For most assembly engines to work well it is necessary to present them with data of good quality and which contains only the target sequence. One pre-assembly task is to locate and mark all segments of readings which contain vectors used in their production. In our package this task is performed by vector_clip which compares batches of readings against vector sequences. Sequence readings are stored in experiment file format (see section Experiment File) and, for the majority of projects each experiment file should contain the data required by vector_clip: the file names of the vectors to screen against, and, for the sequencing vector, the position of the cloning and primer sites. See section Vector_Primer file format for an alternative and simpler method of defining vector data for vector_clip. The program pregap4 (see section Pregap4), contains modules for creating experiment files from trace files, and for adding data about the vectors used. When vector_clip runs it adds records to the reading's experiment file to denote the start and end of any segments which are found to match the vectors.
For conventional sequencing projects there are two types of vector for which readings will need to be screened: the sequencing vector, and, for cases where, say, whole cosmids or BACs have been shotgunned, the cloning vector. These two screening tasks are different. When screening for the sequencing vector we may expect to find data to exclude, both from the primer region and, when the insert is short, from the other side of the cloning site. It is also a wise precaution to check for rearrangements of the sequencing vector. When screening out cosmid vector we may find that either the 5' end, or the 3' end, or the whole of the sequence is vector. Also for the cloning vector search we need to compare both strands of the sequence.

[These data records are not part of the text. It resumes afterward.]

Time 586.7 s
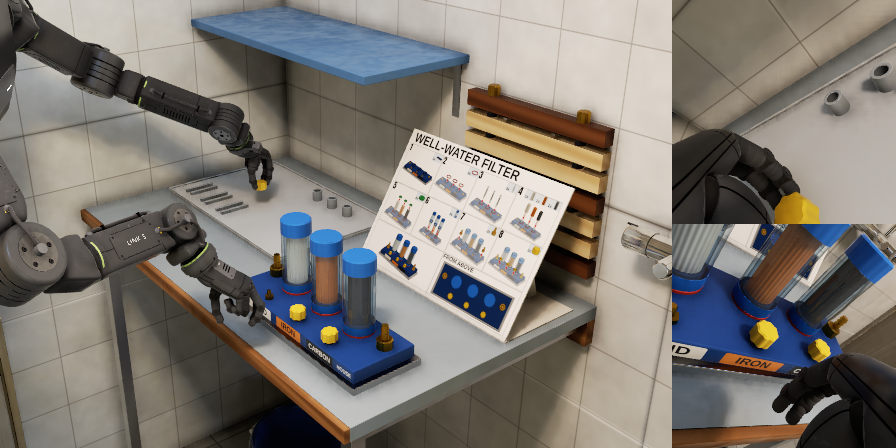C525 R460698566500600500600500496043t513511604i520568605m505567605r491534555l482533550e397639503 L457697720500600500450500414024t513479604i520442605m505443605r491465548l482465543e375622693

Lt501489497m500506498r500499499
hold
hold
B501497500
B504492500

In order to filter out readings that contain the sequences of contaminant DNA such as E. coli, a separate program screen_seq should be used (see section Screening for known possible contaminant sequences)
A further type of search is required for a new method that is being developed at MRC HGMP, Hinxton, UK. This new method (M. Starkey, personal communication) is an application of a technology described as "molecular indexing" Unrau, P. and Deugau, K.V. (1994) Non-cloning amplification of specific DNA fragments from whole genomic DNA digests using DNA indexers. Gene 145, 163-169. It produces sequences with a primer at their 3' ends which need to be found and removed.

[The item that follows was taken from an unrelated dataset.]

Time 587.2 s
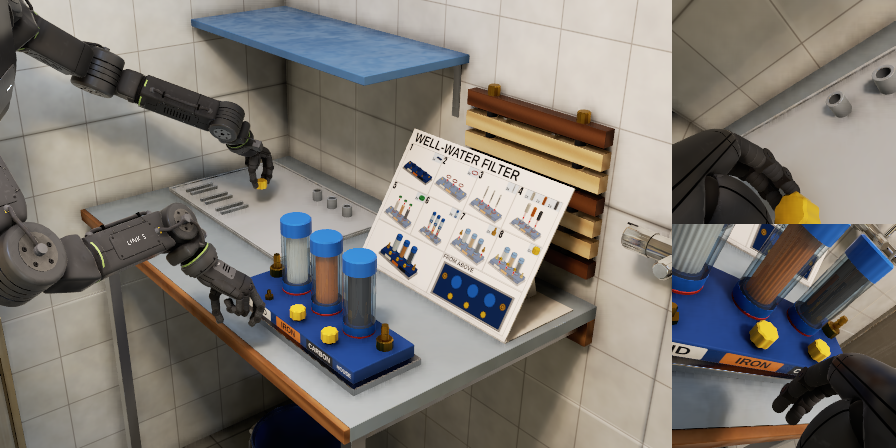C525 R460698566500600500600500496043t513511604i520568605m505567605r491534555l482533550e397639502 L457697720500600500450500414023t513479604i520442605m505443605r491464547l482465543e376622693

Some groups are using transposons to produce random start points for sequencing reactions, and vector_clip contains an experimental search procedure for dealing with the data generated by such methods.
Vector_clip is usually run as part of the pregap4 process (see section Pregap4) and will usually be called three times: the first to locate and mark the sequencing vector; next to check for vector rearrangements; and finally to locate and mark cosmid vector segments.
Vector_clip operates on batches of readings using files of file names: one input file and two output files - one for the names of the readings that pass and one for those that fail. The program also modifies the reading files.
In earlier versions of vector_clip all the information needed about the vector (i.e. its name, location on disk, the cloning and primer sites used) for each reading was expected to be stored in the reading's experiment file (See section Experiment File.) but, as is explained in the next paragraph, the newest version employs an alternative method for providing data about sequencing vectors. For notes on defining the cloning and primer sites, see section Defining Cloning and Primer Sites for Vector_Clip.
The 1999.0 release of the package contained an experimental new method of providing vector_clip with data about the vectors to search for. Using feedback from the trial period we have simplified the method and improved the algorithm.
The new method uses files containing, not the complete vector sequences, but the segments of sequence between the primers and the cloning site. These files are termed "vector_primer" files see section Vector_Primer file format, and the vector_primer mode of vector_clip uses the data in these files to search for the vectors.
The vector_primer file can contain the data for up to (at present) 100 vector and primer combinations, although it would not be efficient to compare each reading against an unnecessarily large number of records. When vector_clip finds a match to one of the vectors defined in the vector_primer file it can not only mark the matching segment in the reading, but also adds the name of the file containing the vector sequence, and the primer type to the readings experiment file. The vector file name can then be used by vector_clip in its search for vector rearrangements, and the primer type can be used by gap4 in its analysis of read pairs (Note, however, that for read pair analysis, gap4 still needs to know which readings came from the same template, so that data must be added to the Experiment file in some other way).
A big advantage of the vector_primer file method, is that it simplifies the task of providing vector_clip with data. In addition, the task of creating the vector_primer files is simplified in that the -V option in vector_clip removes the necessity for the records in the vector_primer file to contain precisely the sequence between the primer and the cloning site section Vector_Primer File Notes.
Vector_primer files are also used by the search for transposon data.
If setting up these programs seems a little daunting, it is important to realise that the majority users need not concern themselves with the details of vector_clip and the creation of experiment files for their readings; or if they do, these configuration operations are only performed once per project, and are made relatively easy by the use of pregap4.